COMPARATIF · FORME JURIDIQUE
Auto-entrepreneur ou SASU pour courtier énergie
↳ simplicité vs évolutivité, six critères qui tranchent
Au moment de créer son cabinet de courtage énergie, le choix de la forme juridique est structurant. Deux options dominent les démarrages : l'auto-entreprise (micro-entreprise), pour sa simplicité et son coût initial nul, et la SASU, pour sa souplesse fiscale et son évolutivité. Aucune des deux n'est meilleure dans l'absolu — le bon choix dépend du volume d'affaires visé et du projet d'ensemble. Cette page compare les deux régimes sur six critères concrets, à date de mai 2026. Les seuils fiscaux et sociaux évoluent chaque année ; les chiffres exacts sont à vérifier au moment de la création.
Rappel des deux régimes
Auto-entrepreneur (micro-entreprise). Régime social et fiscal simplifié pour les petites activités. Pas de société, l'entrepreneur exerce en nom propre. Comptabilité ultra-allégée (livre des recettes), charges sociales et impôt calculés en pourcentage du chiffre d'affaires, plafonds de CA à respecter (révisés régulièrement).

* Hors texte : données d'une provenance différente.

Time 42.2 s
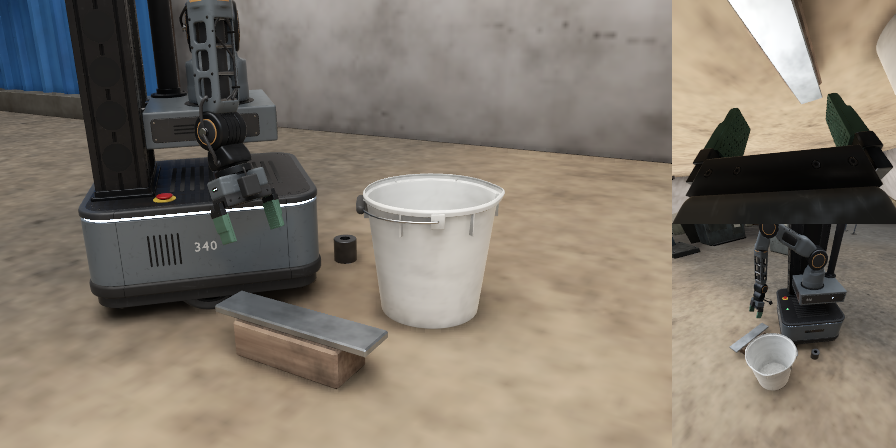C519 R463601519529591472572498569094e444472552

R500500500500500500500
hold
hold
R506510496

Franchise de TVA sous les seuils. Statut social TNS.
SASU (société par actions simplifiée unipersonnelle). Société commerciale avec un associé unique. Patrimoine séparé, capital social libre (1 € minimum). Comptabilité commerciale complète, IS sur les bénéfices, rémunération du dirigeant en salaire (régime général, assimilé salarié) ou en dividendes (PFU 30 % par défaut). Pas de plafond de CA. Statuts souples.
Entre les deux : l'EI au réel (entreprise individuelle non micro), l'EURL (équivalent SARL unipersonnel, avec dirigeant TNS), la SARL (à partir de deux associés). Cette page se concentre sur l'arbitrage le plus fréquent — auto-entrepreneur ou SASU.

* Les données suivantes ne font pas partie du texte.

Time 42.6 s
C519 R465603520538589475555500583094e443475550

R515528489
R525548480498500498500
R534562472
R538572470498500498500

Critère 1 — Plafond de chiffre d'affaires
Auto-entrepreneur. Plafonds de CA annuels à respecter, qui dépendent de la nature de l'activité (prestations de service, vente de marchandises). Le courtage en énergie relève des prestations de service, avec un plafond de CA de l'ordre de quelques dizaines de milliers d'euros par an (les seuils exacts évoluent régulièrement — vérifier au moment de la création). En cas de dépassement deux années consécutives, basculement automatique au régime réel.
SASU. Aucun plafond de CA. La société peut grossir sans contrainte structurelle.

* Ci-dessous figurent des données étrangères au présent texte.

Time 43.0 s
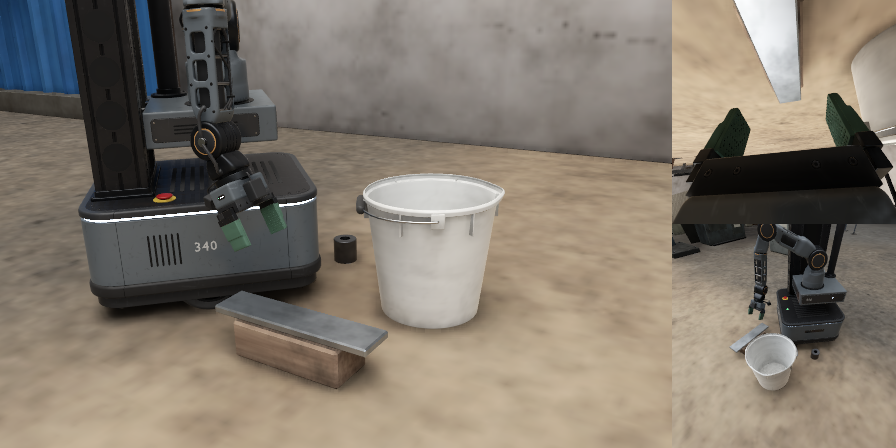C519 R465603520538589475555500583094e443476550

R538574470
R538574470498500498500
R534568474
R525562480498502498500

Le plafond est le critère le plus discriminant. Un cabinet de courtage qui vise un CA significatif sur plusieurs années dépasse rapidement les seuils micro. Si le projet est ambitieux dès le départ, la SASU s'impose. Si le projet est un test ou une activité complémentaire, l'auto-entreprise tient.
Critère 2 — Charges sociales
Auto-entrepreneur. Cotisations sociales calculées en pourcentage du CA (taux forfaitaire variable selon l'activité, autour de 21-23 % pour les prestations de service en BNC à date de mai 2026, à vérifier au moment de la création). Pas de cotisation si pas de CA. Protection sociale TNS basique (maladie, retraite, invalidité-décès).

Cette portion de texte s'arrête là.